If we appraise the last ten years and also analyze the "Oral Histories" of Russian prominent persons from this standpoint, we can reveal the following circumstances. The possibility for transition to elementary forms of market economics appeared after the beginning of perestroika and the policy of glasnost. As Jugantsev recalls, it was in 1986 that he went into business. This led to the creation of new orientations about people's place in society that differed from the situation under socialism. It was here that the foundation for people's stratification on the basis of social inequality was built. The monolithic view of society as "united Soviet people" began to break down. These processes took place rather quickly in Estonia, where new forms of property cooperatives and joint-stock began to develop. In the Russian-speaking parts of the society, this process was more active than in the Estonian parts because here economic and personal relations with partners in the republics of the USSR were widely used. A new psychological line was being formed. Its orientation even among the Russian-speaking population very much depended upon the length of time one had lived in Estonia. Migration of the non-Estonian population can be divided into the following groups:

a) The descendants of Russians who lived in Estonia since Tsarist Russia and also the descendants of the white immigration after the October Revolution in 1917.

b) People of Estonia who came here at the end of the forties and beginning of the fifties because of the development of heavy industry.

c) People who came here at the end of seventies to work in construction because of preparation for the 1980 Moscow Olympic Games.

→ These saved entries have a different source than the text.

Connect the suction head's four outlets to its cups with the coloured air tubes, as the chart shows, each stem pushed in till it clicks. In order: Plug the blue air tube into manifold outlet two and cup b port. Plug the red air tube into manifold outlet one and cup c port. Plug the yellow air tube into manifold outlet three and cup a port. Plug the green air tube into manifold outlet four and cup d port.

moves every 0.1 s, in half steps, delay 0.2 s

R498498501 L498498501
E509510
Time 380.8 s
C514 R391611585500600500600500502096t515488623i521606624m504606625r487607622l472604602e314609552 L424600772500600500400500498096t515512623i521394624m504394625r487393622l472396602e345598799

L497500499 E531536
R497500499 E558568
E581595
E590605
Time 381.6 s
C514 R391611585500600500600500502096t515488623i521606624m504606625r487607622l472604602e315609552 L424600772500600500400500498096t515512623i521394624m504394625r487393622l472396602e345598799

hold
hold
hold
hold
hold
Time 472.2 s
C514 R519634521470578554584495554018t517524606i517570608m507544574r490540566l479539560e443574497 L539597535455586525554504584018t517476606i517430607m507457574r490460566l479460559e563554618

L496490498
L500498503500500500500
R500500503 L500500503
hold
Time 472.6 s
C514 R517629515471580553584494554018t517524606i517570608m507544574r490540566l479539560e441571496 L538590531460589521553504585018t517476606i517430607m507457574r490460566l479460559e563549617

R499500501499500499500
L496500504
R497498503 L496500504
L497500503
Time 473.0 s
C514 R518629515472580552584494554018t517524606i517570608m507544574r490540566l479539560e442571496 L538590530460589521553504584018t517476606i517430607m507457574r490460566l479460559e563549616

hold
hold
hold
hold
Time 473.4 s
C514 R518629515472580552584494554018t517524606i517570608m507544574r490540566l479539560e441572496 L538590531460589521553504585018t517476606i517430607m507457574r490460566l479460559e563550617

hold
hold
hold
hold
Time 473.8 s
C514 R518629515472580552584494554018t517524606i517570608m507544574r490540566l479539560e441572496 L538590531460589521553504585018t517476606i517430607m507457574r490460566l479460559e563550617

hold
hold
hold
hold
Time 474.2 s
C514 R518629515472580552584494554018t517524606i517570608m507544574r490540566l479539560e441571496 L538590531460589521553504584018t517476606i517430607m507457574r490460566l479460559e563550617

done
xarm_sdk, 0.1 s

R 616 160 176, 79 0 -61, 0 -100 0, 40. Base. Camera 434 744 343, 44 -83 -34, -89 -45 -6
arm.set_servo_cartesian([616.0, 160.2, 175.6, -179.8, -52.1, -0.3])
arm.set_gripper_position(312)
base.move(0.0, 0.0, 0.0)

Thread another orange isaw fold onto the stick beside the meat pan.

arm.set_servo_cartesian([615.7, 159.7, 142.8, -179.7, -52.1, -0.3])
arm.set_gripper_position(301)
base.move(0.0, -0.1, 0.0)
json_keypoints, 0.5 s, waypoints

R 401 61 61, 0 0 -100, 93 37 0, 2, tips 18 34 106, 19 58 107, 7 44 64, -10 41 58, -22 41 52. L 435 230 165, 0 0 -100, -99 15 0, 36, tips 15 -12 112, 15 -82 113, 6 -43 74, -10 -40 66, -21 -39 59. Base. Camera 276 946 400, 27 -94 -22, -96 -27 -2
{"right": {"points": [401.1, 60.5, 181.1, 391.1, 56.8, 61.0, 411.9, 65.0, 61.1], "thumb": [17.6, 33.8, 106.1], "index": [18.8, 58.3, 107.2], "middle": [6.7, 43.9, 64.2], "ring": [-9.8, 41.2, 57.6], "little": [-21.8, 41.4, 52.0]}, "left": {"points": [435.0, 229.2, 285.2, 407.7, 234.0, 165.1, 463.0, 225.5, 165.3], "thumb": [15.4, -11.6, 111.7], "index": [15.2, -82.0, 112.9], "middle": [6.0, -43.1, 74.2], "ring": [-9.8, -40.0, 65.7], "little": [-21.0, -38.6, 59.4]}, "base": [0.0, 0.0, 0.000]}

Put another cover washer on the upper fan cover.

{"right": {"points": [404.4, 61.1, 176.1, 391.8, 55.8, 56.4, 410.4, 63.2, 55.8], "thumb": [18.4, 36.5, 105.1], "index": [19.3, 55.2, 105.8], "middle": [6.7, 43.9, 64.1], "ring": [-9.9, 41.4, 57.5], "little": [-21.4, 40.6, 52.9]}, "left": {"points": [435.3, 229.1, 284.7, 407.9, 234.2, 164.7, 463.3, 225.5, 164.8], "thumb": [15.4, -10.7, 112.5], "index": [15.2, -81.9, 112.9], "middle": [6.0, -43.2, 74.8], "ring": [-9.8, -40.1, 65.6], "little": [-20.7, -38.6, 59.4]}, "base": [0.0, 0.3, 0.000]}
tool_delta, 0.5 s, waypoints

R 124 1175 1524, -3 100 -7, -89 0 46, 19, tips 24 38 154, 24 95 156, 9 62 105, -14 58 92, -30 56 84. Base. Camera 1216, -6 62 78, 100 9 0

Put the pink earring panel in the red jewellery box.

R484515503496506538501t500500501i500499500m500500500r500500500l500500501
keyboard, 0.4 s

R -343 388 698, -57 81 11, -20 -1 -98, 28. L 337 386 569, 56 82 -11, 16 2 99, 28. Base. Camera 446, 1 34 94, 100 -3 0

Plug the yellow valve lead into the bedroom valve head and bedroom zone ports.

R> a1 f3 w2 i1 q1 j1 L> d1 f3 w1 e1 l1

Of course, such a division is very relative, but it helps in understanding the reasons for people's attitudes about the changes taking place in society. Mr. Jugantsev gives an interesting example. When asked about the reasons which drove him into business, he answered: "It's all because of my Granny. I owe her my education to a big extent. If we speak in words of today, she had a 'right' world-view; i.e., reliance upon yourself as the main principle. It was shameful for her to confess that she couldn't do something. And I inherited this 'shame.'" People with such a mentality were the first to go into business, and they supported the socio-economic changes.

The mostly Russian-speaking workers of former USSR enterprises were a little bit more guarded about the changes. On the one hand, they felt all the absurdity of governmental regulation of economics and its non-effectiveness; on the other hand, their membership in a state enterprise ensured them a feeling of defense in the face of the rising market element. This was a double condition and in social life it made a situation in which people took a wait-and-see position; at the same time, a minority of these collectives tried to stand actively against the wave of Estonian national self-consciousness with the help of the International Movement. But they remembered the experience of bloody events in Tbilisi, Vilnius, and Riga.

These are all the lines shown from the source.